]> git.openfabrics.org - ~shefty/librdmacm.git/commitdiff
rsocket: Spin before blocking on an rsocket
authorSean Hefty <sean.hefty@intel.com>
Mon, 4 Jun 2012 21:51:41 +0000 (14:51 -0700)
committerSean Hefty <sean.hefty@intel.com>
Fri, 8 Jun 2012 21:45:09 +0000 (14:45 -0700)

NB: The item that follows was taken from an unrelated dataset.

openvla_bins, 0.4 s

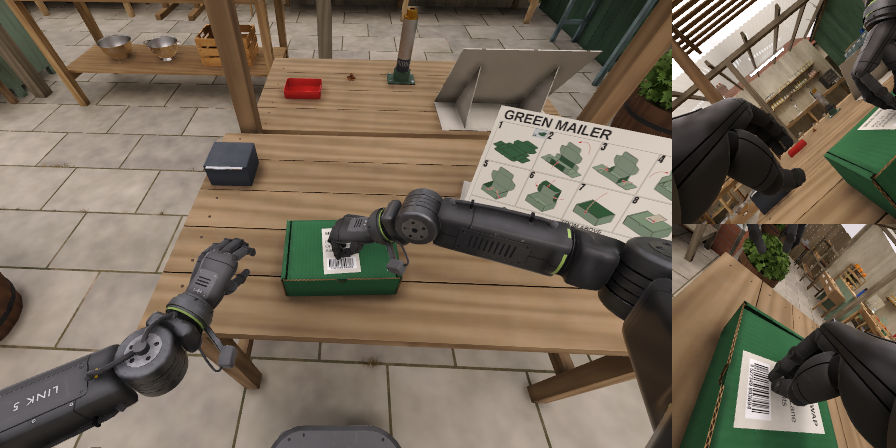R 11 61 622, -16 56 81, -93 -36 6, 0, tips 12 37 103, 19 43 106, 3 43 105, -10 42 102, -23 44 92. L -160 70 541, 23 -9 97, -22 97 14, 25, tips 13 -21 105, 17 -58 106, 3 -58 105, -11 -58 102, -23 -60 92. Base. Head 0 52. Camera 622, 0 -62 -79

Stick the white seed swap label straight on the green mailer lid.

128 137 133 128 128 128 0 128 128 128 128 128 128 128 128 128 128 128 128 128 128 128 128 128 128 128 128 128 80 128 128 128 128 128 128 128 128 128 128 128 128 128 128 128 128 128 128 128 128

The latency cost of blocking is significant compared to round
trip ping-pong time.  Spin briefly on rsockets before calling
into the kernel and blocking.

The time to spin before blocking is read from an rsocket
configuration file %sysconfig%/rdma/rsocket/polling_time.  This
is user adjustable.

As a completely unintentional side effect, this just happens to
improve application performance in benchmarks, like netpipe,
significantly. ;)

Signed-off-by: Sean Hefty <sean.hefty@intel.com>
Makefile.am
configure.in
src/cma.h
src/rsocket.c

index cbd874dcbd76a92ffb4bb57add06550ac67dfc11..1dc61e152f190d46e004039bc7c50c05a4a46035 100644 (file)

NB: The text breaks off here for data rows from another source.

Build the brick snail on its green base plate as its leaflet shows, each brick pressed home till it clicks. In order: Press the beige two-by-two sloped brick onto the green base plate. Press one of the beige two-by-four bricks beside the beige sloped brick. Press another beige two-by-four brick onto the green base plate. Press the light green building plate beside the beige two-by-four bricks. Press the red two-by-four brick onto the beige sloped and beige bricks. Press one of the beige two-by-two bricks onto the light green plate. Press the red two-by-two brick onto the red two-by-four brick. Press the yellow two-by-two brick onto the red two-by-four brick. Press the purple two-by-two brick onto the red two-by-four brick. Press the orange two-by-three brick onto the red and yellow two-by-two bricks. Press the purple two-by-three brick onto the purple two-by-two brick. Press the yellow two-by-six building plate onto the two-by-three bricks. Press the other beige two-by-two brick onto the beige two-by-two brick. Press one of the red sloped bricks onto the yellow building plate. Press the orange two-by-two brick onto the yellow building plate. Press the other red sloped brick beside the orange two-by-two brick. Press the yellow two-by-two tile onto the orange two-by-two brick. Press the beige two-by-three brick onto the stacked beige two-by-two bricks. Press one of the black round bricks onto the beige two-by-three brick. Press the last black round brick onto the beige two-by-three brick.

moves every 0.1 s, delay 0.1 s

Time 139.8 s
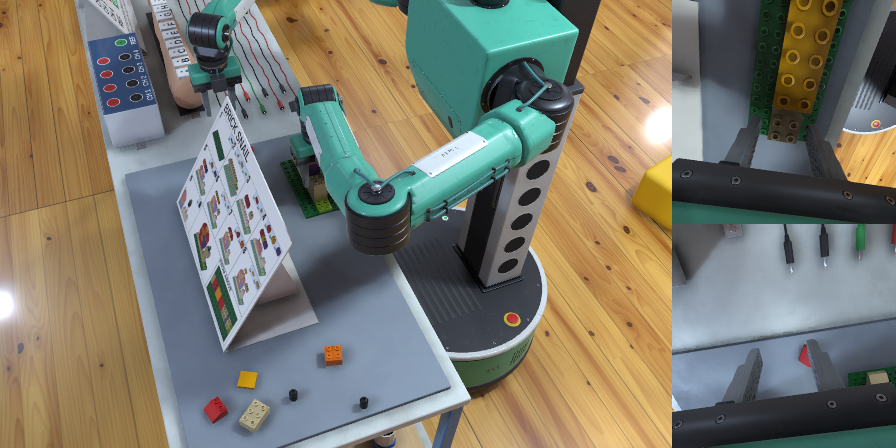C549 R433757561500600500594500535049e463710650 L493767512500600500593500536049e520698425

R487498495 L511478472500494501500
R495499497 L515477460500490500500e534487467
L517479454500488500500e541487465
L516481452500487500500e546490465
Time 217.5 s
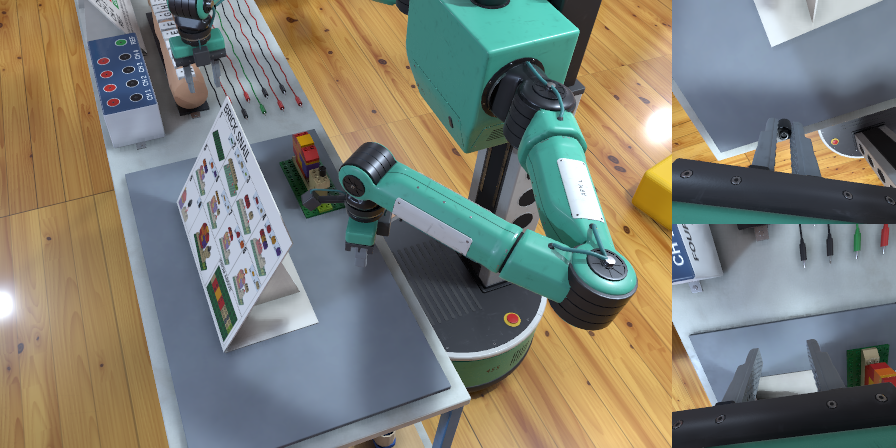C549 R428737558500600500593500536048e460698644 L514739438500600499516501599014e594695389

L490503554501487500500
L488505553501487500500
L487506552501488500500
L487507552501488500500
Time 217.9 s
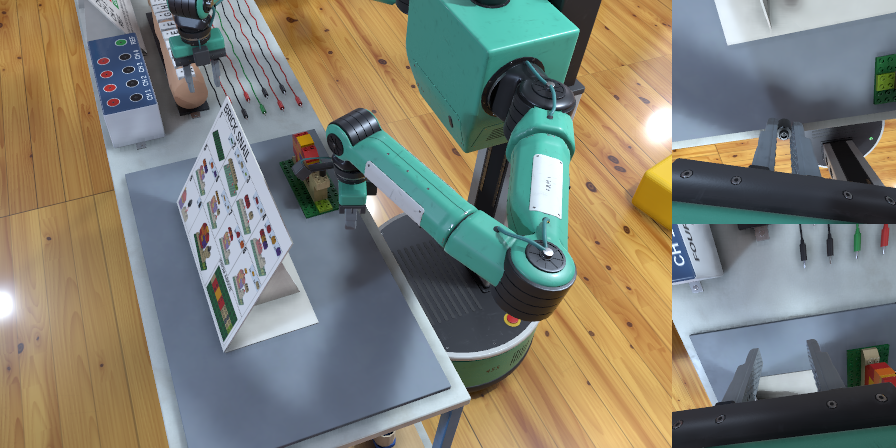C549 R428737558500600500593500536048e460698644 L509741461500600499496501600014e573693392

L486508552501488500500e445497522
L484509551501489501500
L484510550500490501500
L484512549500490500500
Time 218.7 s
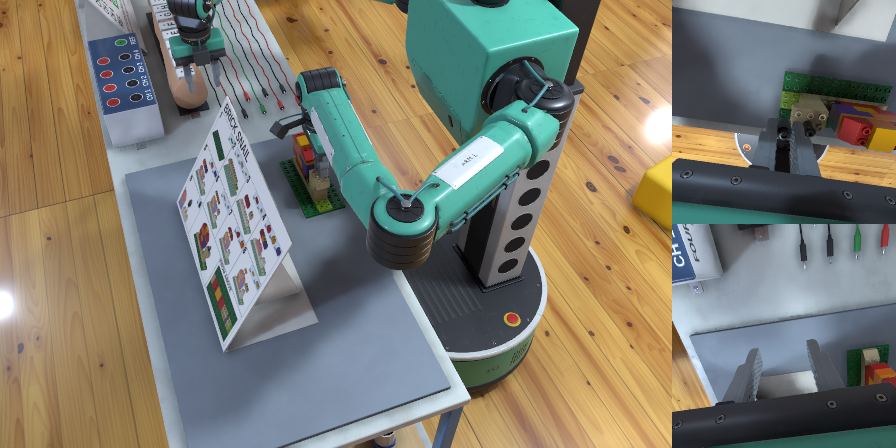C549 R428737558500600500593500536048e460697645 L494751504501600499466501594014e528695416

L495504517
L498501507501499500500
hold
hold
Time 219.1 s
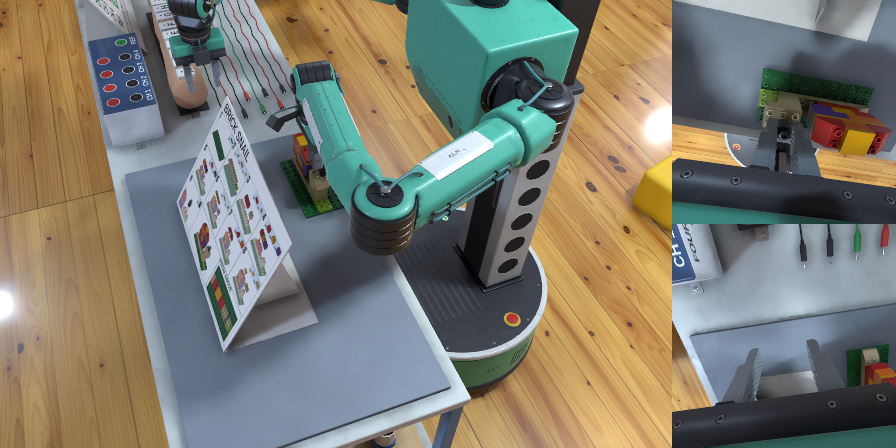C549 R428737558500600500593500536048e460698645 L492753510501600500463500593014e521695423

@@ -3,7 +3,7 @@ INCLUDES = -I$(srcdir)/include
 lib_LTLIBRARIES = src/librdmacm.la
 
 ACLOCAL_AMFLAGS = -I config
-AM_CFLAGS = -g -Wall -D_GNU_SOURCE
+AM_CFLAGS = -g -Wall -D_GNU_SOURCE -DSYSCONFDIR=\"$(sysconfdir)\" -DRDMADIR=\"@rdmadir@\"
 
 src_librdmacm_la_CFLAGS = $(AM_CFLAGS)
 
index dec6064cc3e1351080b802638fc8bd15daf709d9..3ee7f9bed60767c65a75bc4bd77be7592126e6c1 100644 (file)
@@ -87,5 +87,10 @@ AC_CACHE_CHECK(whether ld accepts --version-script, ac_cv_version_script,
 
 AM_CONDITIONAL(HAVE_LD_VERSION_SCRIPT, test "$ac_cv_version_script" = "yes")
 
+AC_ARG_VAR(rdmadir, [Directory for configuration files])

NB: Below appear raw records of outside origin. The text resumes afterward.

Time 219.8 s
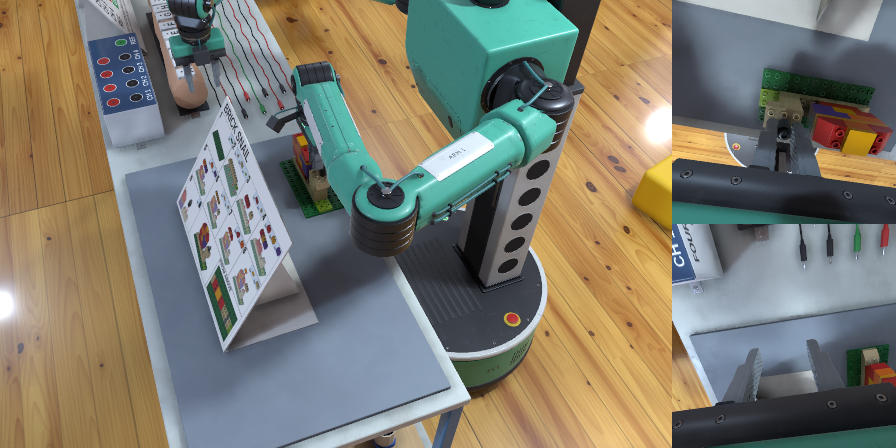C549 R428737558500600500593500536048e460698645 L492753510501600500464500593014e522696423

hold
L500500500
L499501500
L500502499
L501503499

+if test "x$rdmadir" = "x"; then
+   AC_SUBST(rdmadir, rdma)
+fi
+
 AC_CONFIG_FILES([Makefile librdmacm.spec])
 AC_OUTPUT
index 2ee47675d83cb5e1a00531c5170c3a1cf24f30bc..cedc0c362f5fa68c425ac49add1e911d806a55d8 100644 (file)
--- a/src/cma.h
+++ b/src/cma.h
@@ -166,4 +166,13 @@ struct ibv_path_data
 };
 #endif
 
+#ifndef SYSCONFDIR
+#define SYSCONFDIR "/etc"
+#endif
+#ifndef RDMADIR
+#define RDMADIR "rdma"
+#endif
+#define RDMA_CONF_DIR  SYSCONFDIR "/" RDMADIR
+#define RS_CONF_DIR RDMA_CONF_DIR "/rsocket"
+
 #endif /* CMA_H */
index e906fd492f24d037f6a1a5d49efdf4936af3f9cf..7692498611a6db0433c5ac076a05e9b295f09030 100644 (file)
 
 #include <sys/types.h>
 #include <sys/socket.h>
+#include <sys/time.h>
 #include <stdarg.h>
 #include <netdb.h>
 #include <unistd.h>
 #include <fcntl.h>
+#include <stdio.h>
 #include <string.h>
 #include <netinet/in.h>
 #include <netinet/tcp.h>
@@ -64,6 +66,8 @@
 static struct index_map idm;
 static pthread_mutex_t mut = PTHREAD_MUTEX_INITIALIZER;
 
+static uint32_t polling_time = 10;
+
 /*
  * Immediate data format is determined by the upper bits
  * bit 31: message type, 0 - data, 1 - control
@@ -196,6 +200,27 @@ struct rsocket {
        uint8_t           *sbuf;
 };
 
+void rs_configure(void)
+{
+       FILE *f;
+       static int init;
+
+       if (init)
+               return;
+
+       pthread_mutex_lock(&mut);
+       if (init)
+               goto out;
+
+       if ((f = fopen(RS_CONF_DIR "/polling_time", "r"))) {
+               fscanf(f, "%u", &polling_time);
+               fclose(f);
+       }
+       init = 1;
+out:
+       pthread_mutex_unlock(&mut);
+}
+
 /*
  * We currently generate a completion per send.  sqe_count = 1
  */
@@ -470,6 +495,7 @@ int rsocket(int domain, int type, int protocol)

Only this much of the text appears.